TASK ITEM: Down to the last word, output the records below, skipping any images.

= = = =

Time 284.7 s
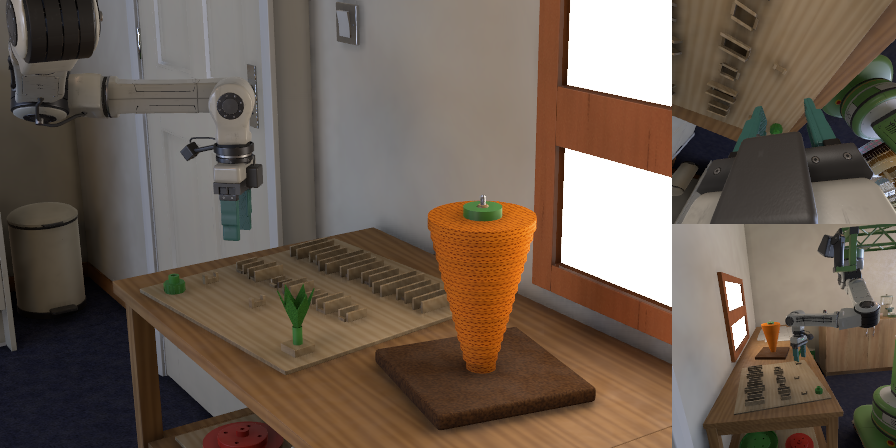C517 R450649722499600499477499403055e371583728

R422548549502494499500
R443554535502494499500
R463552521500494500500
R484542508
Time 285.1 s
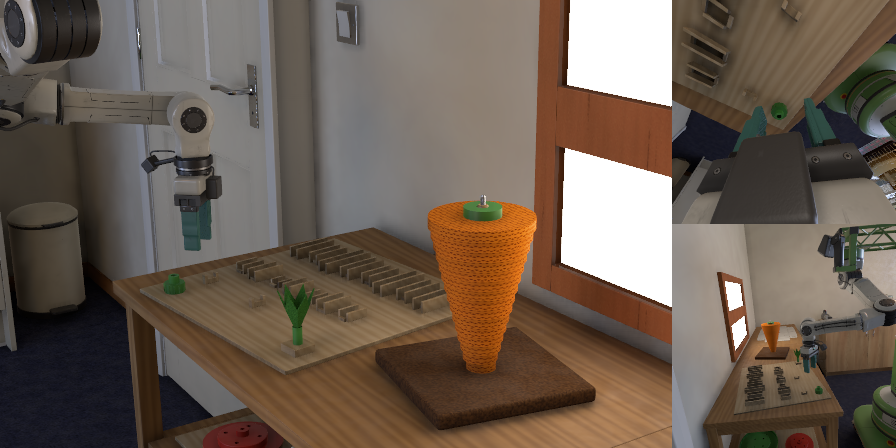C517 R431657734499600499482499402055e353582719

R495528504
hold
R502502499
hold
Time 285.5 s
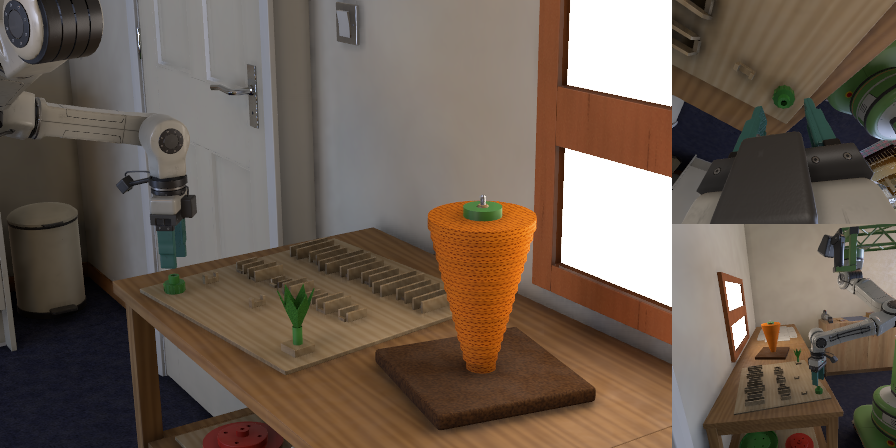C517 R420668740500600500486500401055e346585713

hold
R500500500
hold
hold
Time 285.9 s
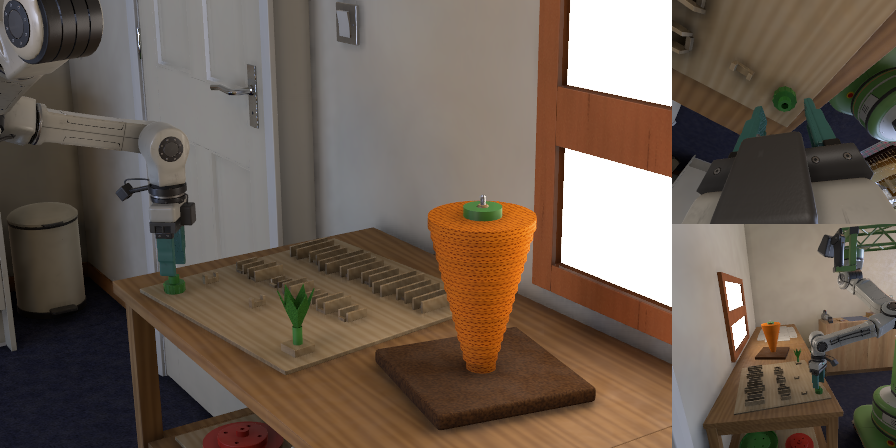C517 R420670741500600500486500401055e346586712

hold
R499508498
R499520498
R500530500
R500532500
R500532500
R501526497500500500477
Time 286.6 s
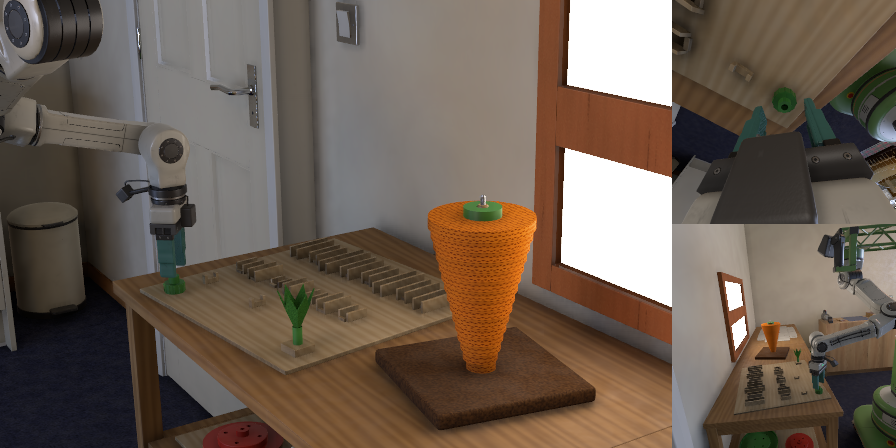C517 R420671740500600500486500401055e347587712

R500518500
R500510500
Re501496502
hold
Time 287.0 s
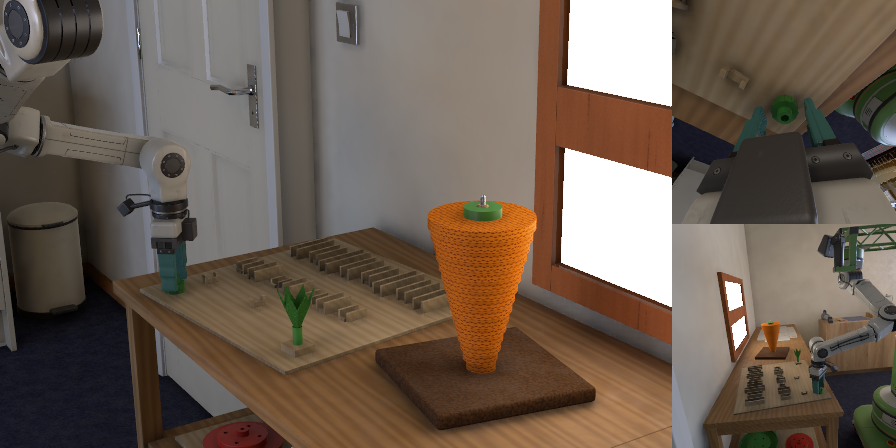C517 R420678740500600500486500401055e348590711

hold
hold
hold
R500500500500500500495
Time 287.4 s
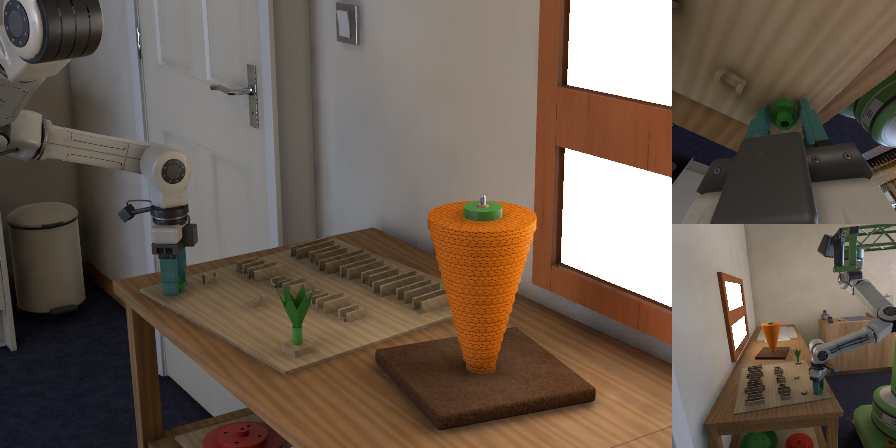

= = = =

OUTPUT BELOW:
Time 284.7 s
C517 R450649722499600499477499403055e371583728

R422548549502494499500
R443554535502494499500
R463552521500494500500
R484542508
Time 285.1 s
C517 R431657734499600499482499402055e353582719

R495528504
hold
R502502499
hold
Time 285.5 s
C517 R420668740500600500486500401055e346585713

hold
R500500500
hold
hold
Time 285.9 s
C517 R420670741500600500486500401055e346586712

hold
R499508498
R499520498
R500530500
R500532500
R500532500
R501526497500500500477
Time 286.6 s
C517 R420671740500600500486500401055e347587712

R500518500
R500510500
Re501496502
hold
Time 287.0 s
C517 R420678740500600500486500401055e348590711

hold
hold
hold
R500500500500500500495
Time 287.4 s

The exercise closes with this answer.